# Thread: linear algebra - concept proofs

1. Ok I recalculated and got
[-(4/5)*2^n+ (9/5)*.5^n (6/5)*2^n - (1/5)*.5^n
-(4/5)*3^n- (9/5)*.5^n (6/5)*3^n + (1/5)*.5^n]
for the product of the three matricies

2. Closer, but still no cigar. I think you're making arithmetic errors in your matrix multiplication. You've got

$\displaystyle P=\begin{bmatrix} 2 &-1\\ 3 &1 \end{bmatrix},\quad D^{n}=\begin{bmatrix} 1 &0\\ 0 &(-0.5)^{n} \end{bmatrix},\quad\text{and}\quad P^{-1}=\begin{bmatrix} \frac{1}{5} &\frac{1}{5}\\ -\frac{3}{5} &\frac{2}{5} \end{bmatrix}.$

Now, one step at a time. Show me either $\displaystyle PD^{n}$ or $\displaystyle D^{n}P^{-1}.$ Then show me $\displaystyle PD^{n}P^{-1}.$

3. $\displaystyle PD^{n}=\begin{bmatrix} 2 &(0.5)^{n}\\ 3 &(-0.5)^{n} \end{bmatrix},\quad\text{and}\quad PD^{n}P^{-1}=\begin{bmatrix} \frac{2}{5}-\frac{3}{5}(0.5)^{n} &\frac{2}{5}+\frac{2}{5}(0.5)^{n}\\ \frac{3}{5}+\frac{3}{5}(0.5)^{n} &\frac{3}{5}-\frac{2}{5}(0.5)^{n} \end{bmatrix}.$

I recalculated, is it correct this time?

4. I get

$\displaystyle PD^{n}= \begin{bmatrix} 2 &-(-0.5)^{n}\\ 3 &(-0.5)^{n} \end{bmatrix},$ and

$\displaystyle PD^{n}P^{-1}=\begin{bmatrix} 0.6(-0.5)^{n}+0.4 &-0.4(-0.5)^{n}+0.4\\ -0.6(-0.5)^{n}+0.6 &0.4(-0.5)^{n}+0.6 \end{bmatrix}.$

You're even closer than before. Just watch those minus signs!

So what happens next?

5. Can I trake the limit from here? Or do I multiply by x vector first?

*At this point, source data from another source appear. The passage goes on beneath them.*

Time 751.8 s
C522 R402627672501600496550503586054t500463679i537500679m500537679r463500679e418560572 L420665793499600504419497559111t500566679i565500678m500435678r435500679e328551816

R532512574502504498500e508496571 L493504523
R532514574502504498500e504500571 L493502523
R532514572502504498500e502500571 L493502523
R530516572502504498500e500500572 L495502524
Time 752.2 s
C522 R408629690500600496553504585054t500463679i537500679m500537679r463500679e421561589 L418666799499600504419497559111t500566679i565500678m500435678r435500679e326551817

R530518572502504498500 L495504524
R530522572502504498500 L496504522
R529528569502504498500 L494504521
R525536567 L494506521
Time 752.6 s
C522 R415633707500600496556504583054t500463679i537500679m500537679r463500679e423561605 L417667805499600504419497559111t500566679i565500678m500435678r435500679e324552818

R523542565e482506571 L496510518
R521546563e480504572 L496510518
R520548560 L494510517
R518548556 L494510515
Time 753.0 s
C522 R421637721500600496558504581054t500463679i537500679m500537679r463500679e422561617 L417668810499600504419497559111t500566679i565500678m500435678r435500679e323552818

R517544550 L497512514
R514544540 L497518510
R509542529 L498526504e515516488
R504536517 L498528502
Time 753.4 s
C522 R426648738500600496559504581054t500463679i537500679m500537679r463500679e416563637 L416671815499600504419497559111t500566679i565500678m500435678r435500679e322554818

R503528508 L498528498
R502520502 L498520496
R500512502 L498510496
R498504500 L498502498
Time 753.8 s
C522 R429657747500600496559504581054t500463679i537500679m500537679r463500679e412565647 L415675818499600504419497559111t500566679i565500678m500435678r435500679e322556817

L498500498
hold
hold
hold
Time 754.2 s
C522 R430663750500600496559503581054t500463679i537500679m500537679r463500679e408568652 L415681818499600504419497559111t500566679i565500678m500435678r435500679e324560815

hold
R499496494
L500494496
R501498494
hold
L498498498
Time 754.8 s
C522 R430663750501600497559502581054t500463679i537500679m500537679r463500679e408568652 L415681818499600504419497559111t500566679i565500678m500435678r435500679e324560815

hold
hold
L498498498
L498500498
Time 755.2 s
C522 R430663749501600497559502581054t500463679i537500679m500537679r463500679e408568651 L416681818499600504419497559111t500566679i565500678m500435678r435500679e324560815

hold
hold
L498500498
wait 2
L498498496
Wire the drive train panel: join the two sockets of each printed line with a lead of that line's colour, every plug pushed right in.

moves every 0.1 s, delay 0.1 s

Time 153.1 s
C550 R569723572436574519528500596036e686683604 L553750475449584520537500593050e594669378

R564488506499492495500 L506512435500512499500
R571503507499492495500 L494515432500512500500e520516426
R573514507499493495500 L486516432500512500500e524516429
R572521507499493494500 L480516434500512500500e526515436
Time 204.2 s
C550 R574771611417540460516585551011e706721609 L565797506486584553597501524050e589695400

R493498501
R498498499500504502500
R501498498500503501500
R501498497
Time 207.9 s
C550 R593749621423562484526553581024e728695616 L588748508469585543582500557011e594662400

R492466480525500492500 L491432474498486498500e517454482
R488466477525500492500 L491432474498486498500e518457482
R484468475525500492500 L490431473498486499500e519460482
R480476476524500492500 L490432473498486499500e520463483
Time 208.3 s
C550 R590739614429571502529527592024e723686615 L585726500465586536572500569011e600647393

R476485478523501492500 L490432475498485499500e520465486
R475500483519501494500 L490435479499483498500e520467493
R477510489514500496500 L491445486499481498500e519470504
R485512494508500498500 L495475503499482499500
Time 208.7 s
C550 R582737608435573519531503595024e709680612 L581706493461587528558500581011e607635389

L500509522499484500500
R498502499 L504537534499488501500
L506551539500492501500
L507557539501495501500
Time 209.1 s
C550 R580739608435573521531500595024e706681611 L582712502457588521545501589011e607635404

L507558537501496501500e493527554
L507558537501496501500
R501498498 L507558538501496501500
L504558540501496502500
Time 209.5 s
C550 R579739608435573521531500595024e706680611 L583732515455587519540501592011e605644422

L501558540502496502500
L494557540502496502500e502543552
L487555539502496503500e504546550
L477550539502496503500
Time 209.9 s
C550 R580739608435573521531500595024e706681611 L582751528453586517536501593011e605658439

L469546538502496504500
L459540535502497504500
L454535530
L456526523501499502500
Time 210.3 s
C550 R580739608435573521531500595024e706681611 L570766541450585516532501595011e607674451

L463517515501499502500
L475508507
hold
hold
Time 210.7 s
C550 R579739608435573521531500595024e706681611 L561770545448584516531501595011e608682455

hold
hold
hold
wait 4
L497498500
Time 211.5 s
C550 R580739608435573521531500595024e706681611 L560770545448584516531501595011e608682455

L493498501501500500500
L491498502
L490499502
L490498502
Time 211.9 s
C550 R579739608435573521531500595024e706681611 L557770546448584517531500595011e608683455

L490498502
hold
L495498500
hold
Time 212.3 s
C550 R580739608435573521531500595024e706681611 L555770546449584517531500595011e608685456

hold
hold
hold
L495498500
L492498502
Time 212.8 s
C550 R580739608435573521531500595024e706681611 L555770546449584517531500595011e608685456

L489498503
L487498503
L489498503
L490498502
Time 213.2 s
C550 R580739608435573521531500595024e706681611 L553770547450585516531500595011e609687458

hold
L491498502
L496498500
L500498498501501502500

6. It probably makes no difference; however, to play it safe, multiply by the x vector first.

7. Ok so if I multiply that in I should get a 2x1 matrix correct? Then I take the limit

8. Correct. What do you get?

9. $\displaystyle PD^{n}P^{-1}X=\begin{bmatrix} (0.6(-0.5)^{n}+0.4)x_{1} + (-0.4(-0.5)^{n}+0.4)x_{2}\\ (-0.6(-0.5)^{n}+0.6)x_{1} + (0.4(-0.5)^{n}+0.6)x_{2} \end{bmatrix}.$

10. Right. But you know that $\displaystyle x_{1}+x_{2}=1$. That turns out to be important for computing the limit. I would eliminate one of those components. What does that give you?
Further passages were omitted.